I try to do this too but I often end up in situations where I have multiple incomplete (in testing, not merged) features with outstanding patches. Instead of one branch per topic, I end up with one branch for a bunch of related stuff. I then rebase and pause at the feature boundaries to do more testing. Sometimes, if I find myself doing this a lot, I will use the `exec` feature of `git rebase` to automate my testing.
I think rewriting all related branches can cause problems. It would be really weird to do interactively for one thing. The other problem is that you may have unrelated topic branches broken by such a change.
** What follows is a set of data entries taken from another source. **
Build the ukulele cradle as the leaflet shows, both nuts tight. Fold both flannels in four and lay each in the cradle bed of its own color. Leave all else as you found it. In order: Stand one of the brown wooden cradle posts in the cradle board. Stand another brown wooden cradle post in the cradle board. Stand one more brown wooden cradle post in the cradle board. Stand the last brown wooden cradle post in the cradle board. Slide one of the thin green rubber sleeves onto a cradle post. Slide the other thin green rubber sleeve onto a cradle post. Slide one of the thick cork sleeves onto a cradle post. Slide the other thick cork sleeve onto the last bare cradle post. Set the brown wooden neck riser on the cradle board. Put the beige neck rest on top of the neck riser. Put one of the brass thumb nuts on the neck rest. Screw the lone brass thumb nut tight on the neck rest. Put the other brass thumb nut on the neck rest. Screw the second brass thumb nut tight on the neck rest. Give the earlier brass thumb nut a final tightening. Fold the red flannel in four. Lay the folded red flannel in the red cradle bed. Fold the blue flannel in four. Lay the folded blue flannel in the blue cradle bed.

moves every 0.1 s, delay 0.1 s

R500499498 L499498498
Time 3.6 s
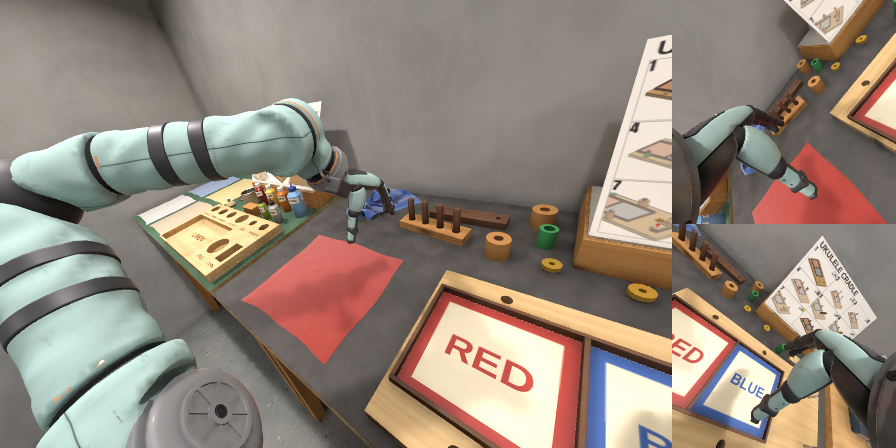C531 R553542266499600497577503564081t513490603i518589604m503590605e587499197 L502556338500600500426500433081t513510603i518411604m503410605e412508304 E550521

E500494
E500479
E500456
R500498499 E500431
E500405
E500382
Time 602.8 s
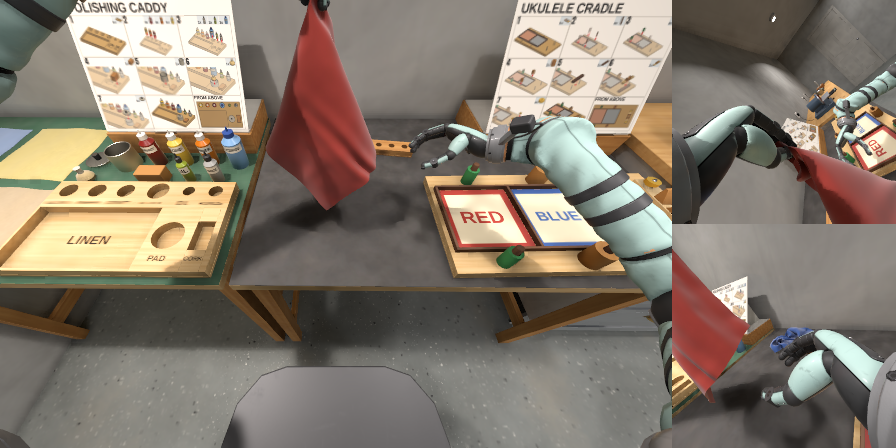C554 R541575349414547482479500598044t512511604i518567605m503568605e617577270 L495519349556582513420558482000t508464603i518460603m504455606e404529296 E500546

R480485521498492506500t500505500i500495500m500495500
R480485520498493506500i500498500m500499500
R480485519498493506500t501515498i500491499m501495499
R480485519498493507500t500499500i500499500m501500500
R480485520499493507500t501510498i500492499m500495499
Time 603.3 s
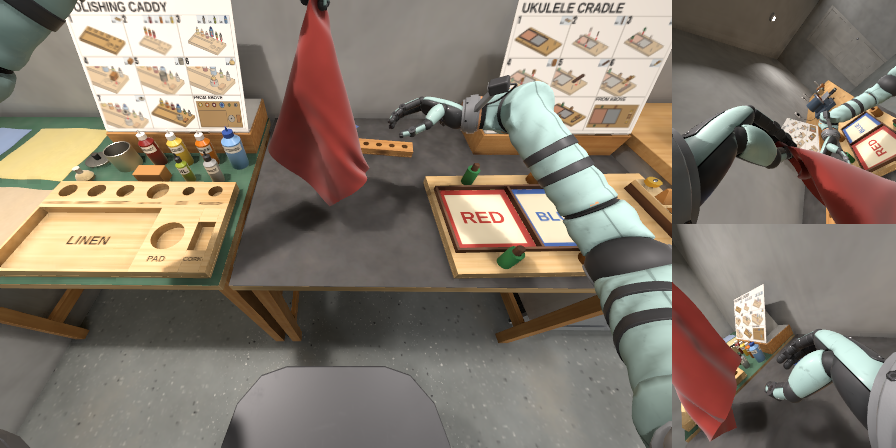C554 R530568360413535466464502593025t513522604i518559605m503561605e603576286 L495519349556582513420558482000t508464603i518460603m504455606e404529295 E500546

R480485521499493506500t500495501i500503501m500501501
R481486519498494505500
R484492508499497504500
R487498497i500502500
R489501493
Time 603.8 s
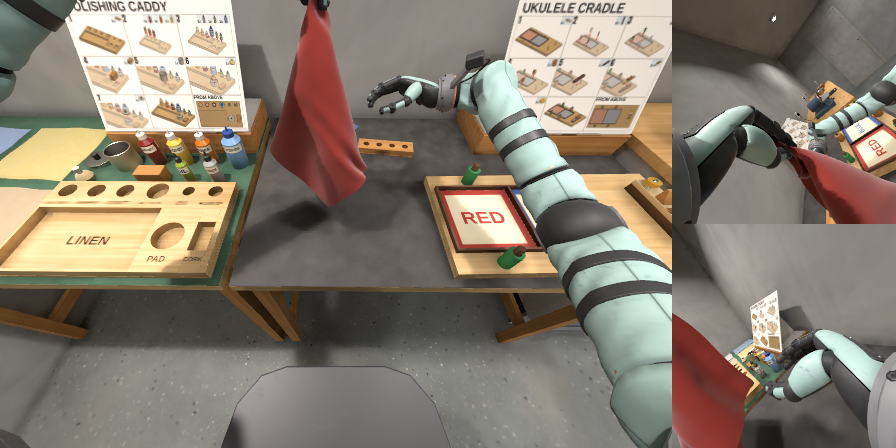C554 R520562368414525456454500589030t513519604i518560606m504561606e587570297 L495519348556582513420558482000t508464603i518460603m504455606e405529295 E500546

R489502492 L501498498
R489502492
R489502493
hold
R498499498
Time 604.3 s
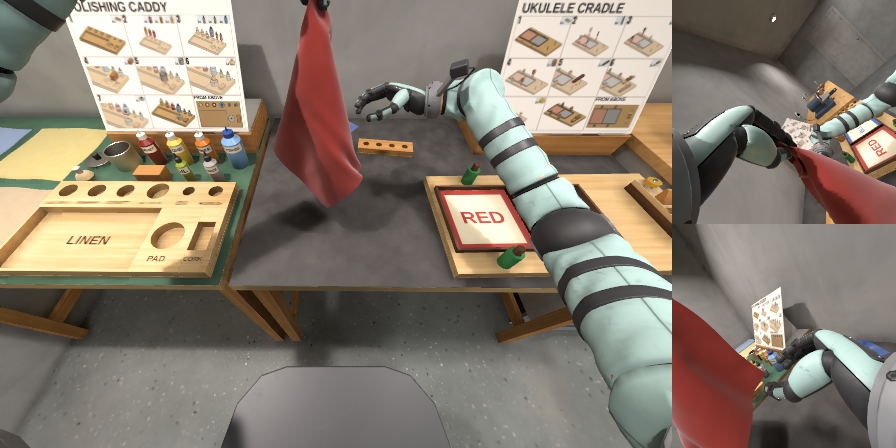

If you have a broken patch X that reveals problem Y on branch Z1, but you are working on fixing that on Z2, you may lose your ability to reproduce the Z1 issue if X is fixed on every branch. What if you get conflicts on all those branches? What does this do to the reflog? Yikes! It seems more dangerous than git itself.
These complaints are very niche of course, but the problem of rewriting many branches at once is also very niche. It can cause more problems than it solves.